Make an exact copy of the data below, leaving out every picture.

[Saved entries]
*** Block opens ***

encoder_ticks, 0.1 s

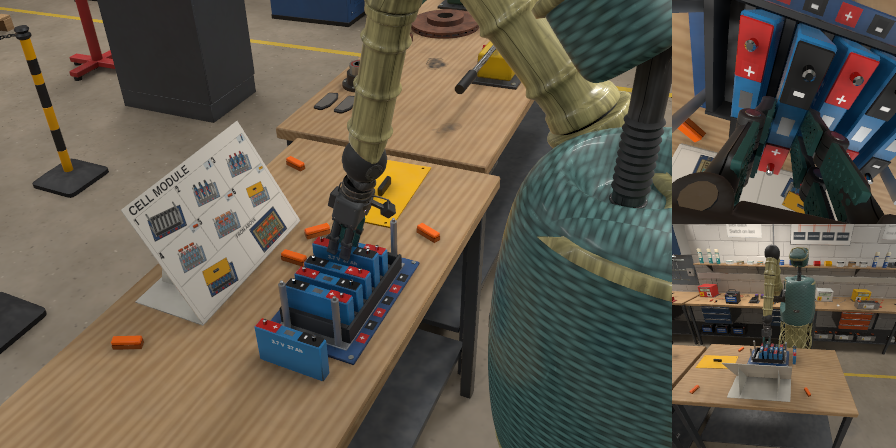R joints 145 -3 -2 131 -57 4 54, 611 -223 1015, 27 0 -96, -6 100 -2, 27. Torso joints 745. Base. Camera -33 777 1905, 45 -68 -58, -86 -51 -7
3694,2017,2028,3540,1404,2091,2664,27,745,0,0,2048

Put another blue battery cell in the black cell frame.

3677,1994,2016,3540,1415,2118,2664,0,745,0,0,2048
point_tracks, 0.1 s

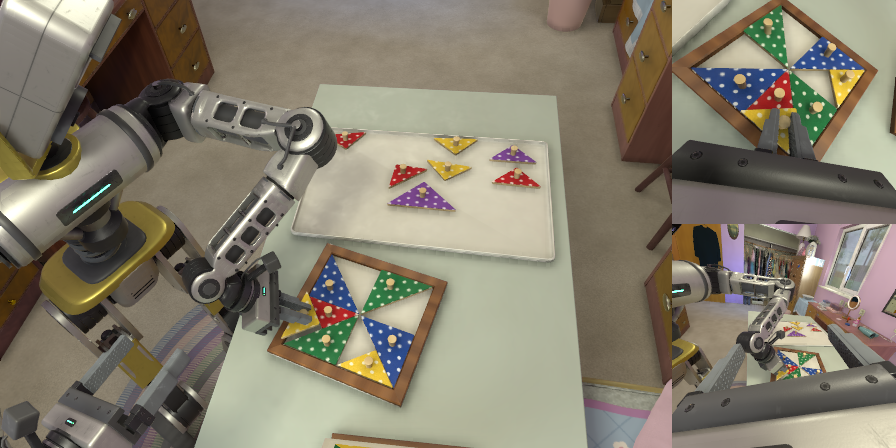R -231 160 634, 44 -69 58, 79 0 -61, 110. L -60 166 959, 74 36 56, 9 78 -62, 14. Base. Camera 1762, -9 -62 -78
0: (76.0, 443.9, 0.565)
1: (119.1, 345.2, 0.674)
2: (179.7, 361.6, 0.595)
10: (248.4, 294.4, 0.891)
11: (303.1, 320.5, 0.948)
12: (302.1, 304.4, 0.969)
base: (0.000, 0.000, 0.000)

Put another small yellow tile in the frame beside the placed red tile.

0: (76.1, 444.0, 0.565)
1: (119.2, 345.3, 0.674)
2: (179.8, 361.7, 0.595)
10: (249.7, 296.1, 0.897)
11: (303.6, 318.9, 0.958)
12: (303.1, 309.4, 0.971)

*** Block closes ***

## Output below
encoder_ticks, 0.1 s

R joints 145 -3 -2 131 -57 4 54, 611 -223 1015, 27 0 -96, -6 100 -2, 27. Torso joints 745. Base. Camera -33 777 1905, 45 -68 -58, -86 -51 -7
3694,2017,2028,3540,1404,2091,2664,27,745,0,0,2048

Put another blue battery cell in the black cell frame.

3677,1994,2016,3540,1415,2118,2664,0,745,0,0,2048
point_tracks, 0.1 s

R -231 160 634, 44 -69 58, 79 0 -61, 110. L -60 166 959, 74 36 56, 9 78 -62, 14. Base. Camera 1762, -9 -62 -78
0: (76.0, 443.9, 0.565)
1: (119.1, 345.2, 0.674)
2: (179.7, 361.6, 0.595)
10: (248.4, 294.4, 0.891)
11: (303.1, 320.5, 0.948)
12: (302.1, 304.4, 0.969)
base: (0.000, 0.000, 0.000)

Put another small yellow tile in the frame beside the placed red tile.

0: (76.1, 444.0, 0.565)
1: (119.2, 345.3, 0.674)
2: (179.8, 361.7, 0.595)
10: (249.7, 296.1, 0.897)
11: (303.6, 318.9, 0.958)
12: (303.1, 309.4, 0.971)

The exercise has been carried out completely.